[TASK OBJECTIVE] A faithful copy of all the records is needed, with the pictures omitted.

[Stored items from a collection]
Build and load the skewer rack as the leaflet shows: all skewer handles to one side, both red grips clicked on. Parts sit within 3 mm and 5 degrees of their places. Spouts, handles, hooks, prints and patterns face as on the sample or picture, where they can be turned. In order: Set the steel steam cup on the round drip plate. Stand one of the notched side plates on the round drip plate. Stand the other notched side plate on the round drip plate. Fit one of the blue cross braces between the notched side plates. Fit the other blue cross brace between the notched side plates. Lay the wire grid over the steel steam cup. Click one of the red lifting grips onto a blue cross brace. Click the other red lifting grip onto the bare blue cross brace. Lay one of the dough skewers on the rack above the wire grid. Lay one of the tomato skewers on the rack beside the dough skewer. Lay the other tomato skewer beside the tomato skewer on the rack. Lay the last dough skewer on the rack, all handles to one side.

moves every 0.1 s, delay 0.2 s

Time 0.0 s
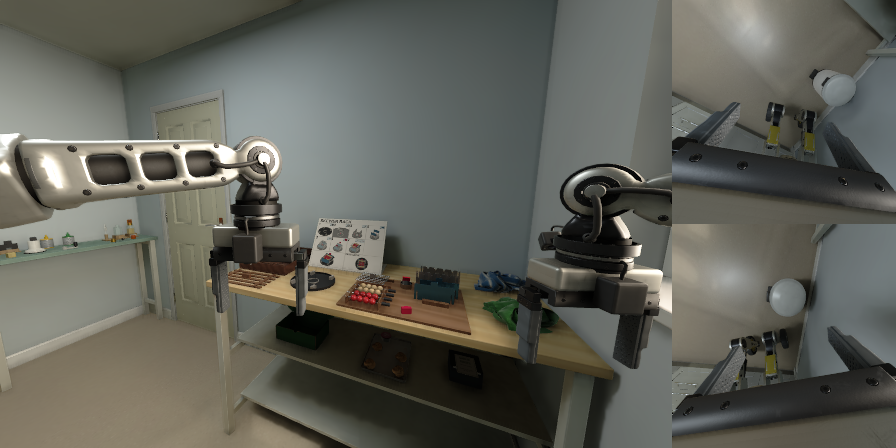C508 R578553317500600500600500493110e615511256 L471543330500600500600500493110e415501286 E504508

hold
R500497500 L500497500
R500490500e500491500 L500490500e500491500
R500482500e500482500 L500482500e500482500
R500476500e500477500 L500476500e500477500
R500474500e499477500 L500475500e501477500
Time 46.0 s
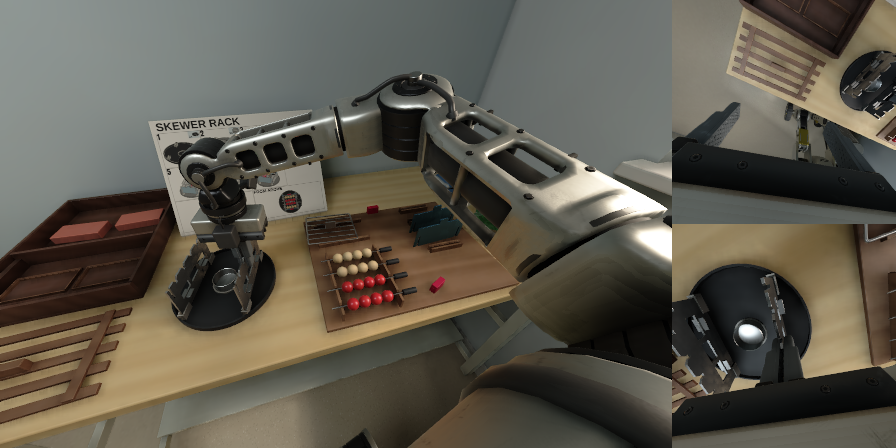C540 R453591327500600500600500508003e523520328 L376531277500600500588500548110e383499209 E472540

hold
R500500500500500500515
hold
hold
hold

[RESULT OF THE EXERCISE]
Build and load the skewer rack as the leaflet shows: all skewer handles to one side, both red grips clicked on. Parts sit within 3 mm and 5 degrees of their places. Spouts, handles, hooks, prints and patterns face as on the sample or picture, where they can be turned. In order: Set the steel steam cup on the round drip plate. Stand one of the notched side plates on the round drip plate. Stand the other notched side plate on the round drip plate. Fit one of the blue cross braces between the notched side plates. Fit the other blue cross brace between the notched side plates. Lay the wire grid over the steel steam cup. Click one of the red lifting grips onto a blue cross brace. Click the other red lifting grip onto the bare blue cross brace. Lay one of the dough skewers on the rack above the wire grid. Lay one of the tomato skewers on the rack beside the dough skewer. Lay the other tomato skewer beside the tomato skewer on the rack. Lay the last dough skewer on the rack, all handles to one side.

moves every 0.1 s, delay 0.2 s

Time 0.0 s
C508 R578553317500600500600500493110e615511256 L471543330500600500600500493110e415501286 E504508

hold
R500497500 L500497500
R500490500e500491500 L500490500e500491500
R500482500e500482500 L500482500e500482500
R500476500e500477500 L500476500e500477500
R500474500e499477500 L500475500e501477500
Time 46.0 s
C540 R453591327500600500600500508003e523520328 L376531277500600500588500548110e383499209 E472540

hold
R500500500500500500515
hold
hold
hold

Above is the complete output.